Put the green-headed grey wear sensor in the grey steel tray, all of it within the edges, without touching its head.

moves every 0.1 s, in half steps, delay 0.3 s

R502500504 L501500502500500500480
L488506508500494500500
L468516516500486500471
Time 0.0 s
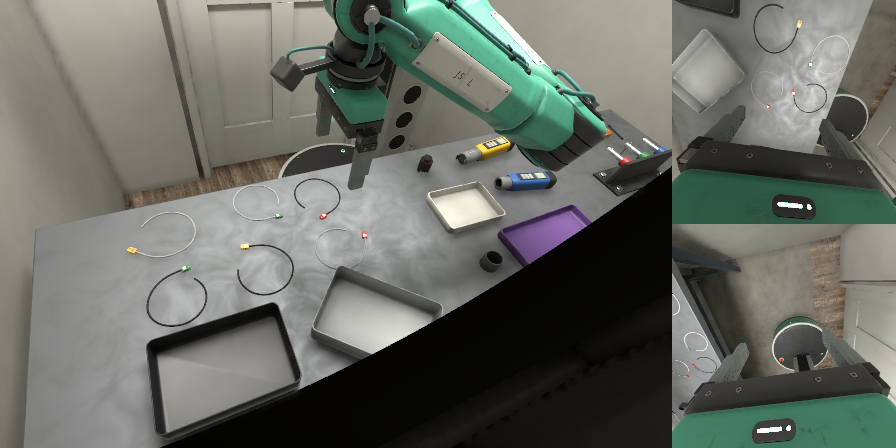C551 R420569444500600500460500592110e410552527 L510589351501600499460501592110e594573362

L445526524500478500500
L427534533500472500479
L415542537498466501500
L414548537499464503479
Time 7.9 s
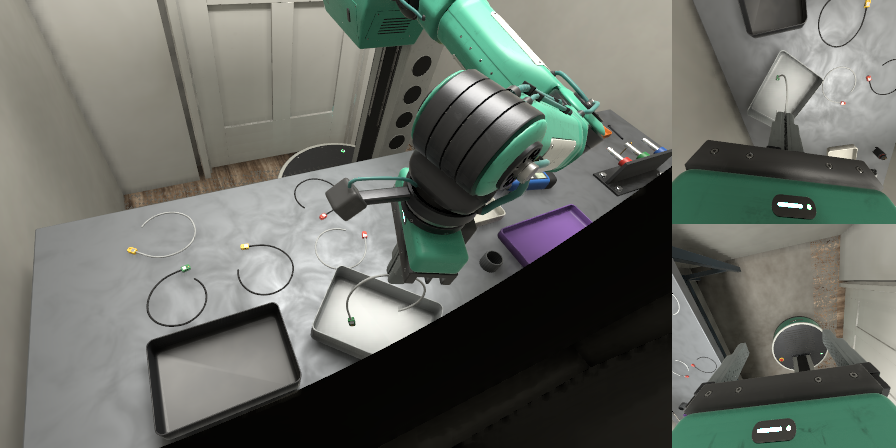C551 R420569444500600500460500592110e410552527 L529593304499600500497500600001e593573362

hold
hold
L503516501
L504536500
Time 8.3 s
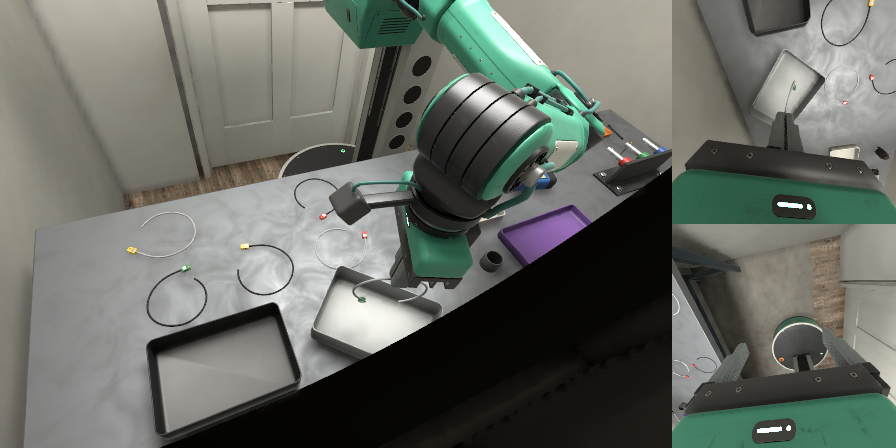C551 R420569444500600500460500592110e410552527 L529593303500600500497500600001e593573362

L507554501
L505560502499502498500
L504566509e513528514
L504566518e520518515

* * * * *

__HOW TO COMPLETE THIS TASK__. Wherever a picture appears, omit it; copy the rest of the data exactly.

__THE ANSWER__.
Put the green-headed grey wear sensor in the grey steel tray, all of it within the edges, without touching its head.

moves every 0.1 s, in half steps, delay 0.3 s

R502500504 L501500502500500500480
L488506508500494500500
L468516516500486500471
Time 0.0 s
C551 R420569444500600500460500592110e410552527 L510589351501600499460501592110e594573362

L445526524500478500500
L427534533500472500479
L415542537498466501500
L414548537499464503479
Time 7.9 s
C551 R420569444500600500460500592110e410552527 L529593304499600500497500600001e593573362

hold
hold
L503516501
L504536500
Time 8.3 s
C551 R420569444500600500460500592110e410552527 L529593303500600500497500600001e593573362

L507554501
L505560502499502498500
L504566509e513528514
L504566518e520518515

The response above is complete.